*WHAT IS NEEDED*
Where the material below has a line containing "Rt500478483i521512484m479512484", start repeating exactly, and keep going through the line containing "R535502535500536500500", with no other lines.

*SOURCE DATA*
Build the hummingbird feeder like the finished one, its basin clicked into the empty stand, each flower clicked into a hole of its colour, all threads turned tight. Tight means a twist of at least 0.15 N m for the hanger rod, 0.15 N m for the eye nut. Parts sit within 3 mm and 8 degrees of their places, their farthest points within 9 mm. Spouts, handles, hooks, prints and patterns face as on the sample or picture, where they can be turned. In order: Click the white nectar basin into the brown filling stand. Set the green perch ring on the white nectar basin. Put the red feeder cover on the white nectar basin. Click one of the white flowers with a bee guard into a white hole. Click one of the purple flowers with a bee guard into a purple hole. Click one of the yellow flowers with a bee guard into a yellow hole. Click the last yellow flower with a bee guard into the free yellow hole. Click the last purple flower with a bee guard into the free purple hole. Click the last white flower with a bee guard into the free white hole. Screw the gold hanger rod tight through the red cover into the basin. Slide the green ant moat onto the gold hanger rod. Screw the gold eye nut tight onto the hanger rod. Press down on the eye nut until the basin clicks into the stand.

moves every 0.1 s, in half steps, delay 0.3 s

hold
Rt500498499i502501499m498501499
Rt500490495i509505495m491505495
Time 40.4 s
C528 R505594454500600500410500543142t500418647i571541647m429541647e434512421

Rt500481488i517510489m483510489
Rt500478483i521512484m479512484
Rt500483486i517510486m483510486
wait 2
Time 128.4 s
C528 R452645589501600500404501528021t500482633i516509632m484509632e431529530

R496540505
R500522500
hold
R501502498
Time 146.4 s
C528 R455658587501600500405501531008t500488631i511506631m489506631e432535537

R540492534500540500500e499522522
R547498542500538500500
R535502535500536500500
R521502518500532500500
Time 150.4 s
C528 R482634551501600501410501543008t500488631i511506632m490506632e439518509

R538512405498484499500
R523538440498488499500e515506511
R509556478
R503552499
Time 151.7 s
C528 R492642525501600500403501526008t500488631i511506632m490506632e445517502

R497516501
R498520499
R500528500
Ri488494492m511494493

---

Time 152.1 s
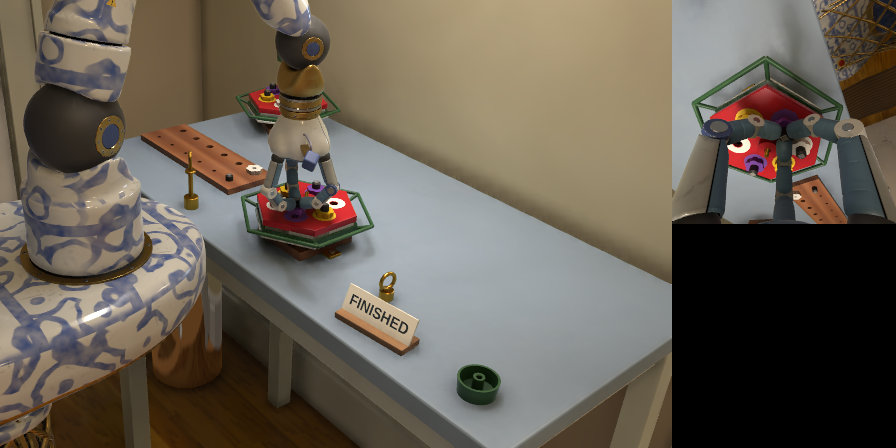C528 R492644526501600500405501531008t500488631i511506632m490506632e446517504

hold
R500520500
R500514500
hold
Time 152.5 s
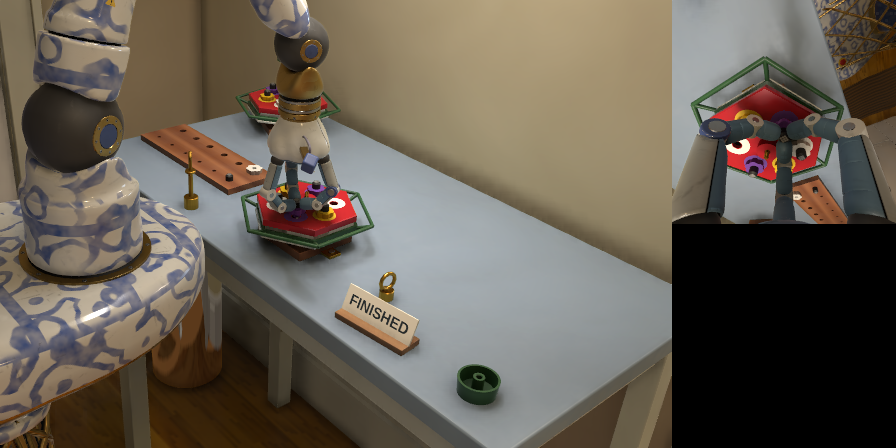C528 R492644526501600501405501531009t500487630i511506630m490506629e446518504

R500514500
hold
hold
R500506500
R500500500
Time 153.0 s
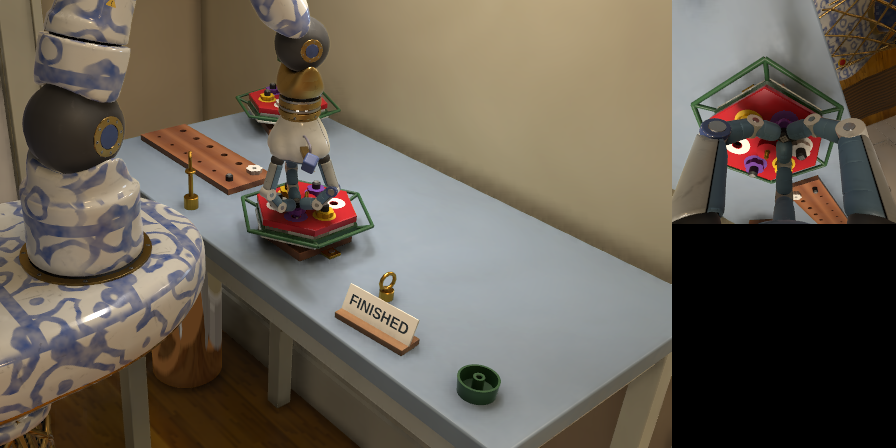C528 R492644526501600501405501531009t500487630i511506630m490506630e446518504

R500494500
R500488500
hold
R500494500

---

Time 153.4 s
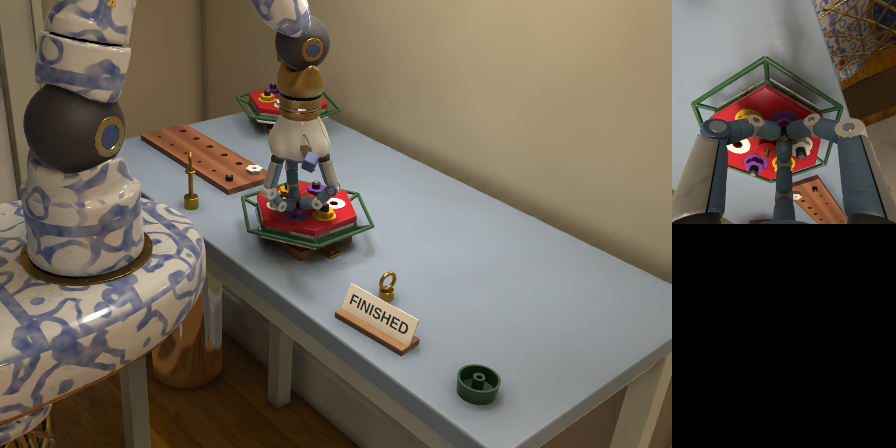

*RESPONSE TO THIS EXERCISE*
Rt500478483i521512484m479512484
Rt500483486i517510486m483510486
wait 2
Time 128.4 s
C528 R452645589501600500404501528021t500482633i516509632m484509632e431529530

R496540505
R500522500
hold
R501502498
Time 146.4 s
C528 R455658587501600500405501531008t500488631i511506631m489506631e432535537

R540492534500540500500e499522522
R547498542500538500500
R535502535500536500500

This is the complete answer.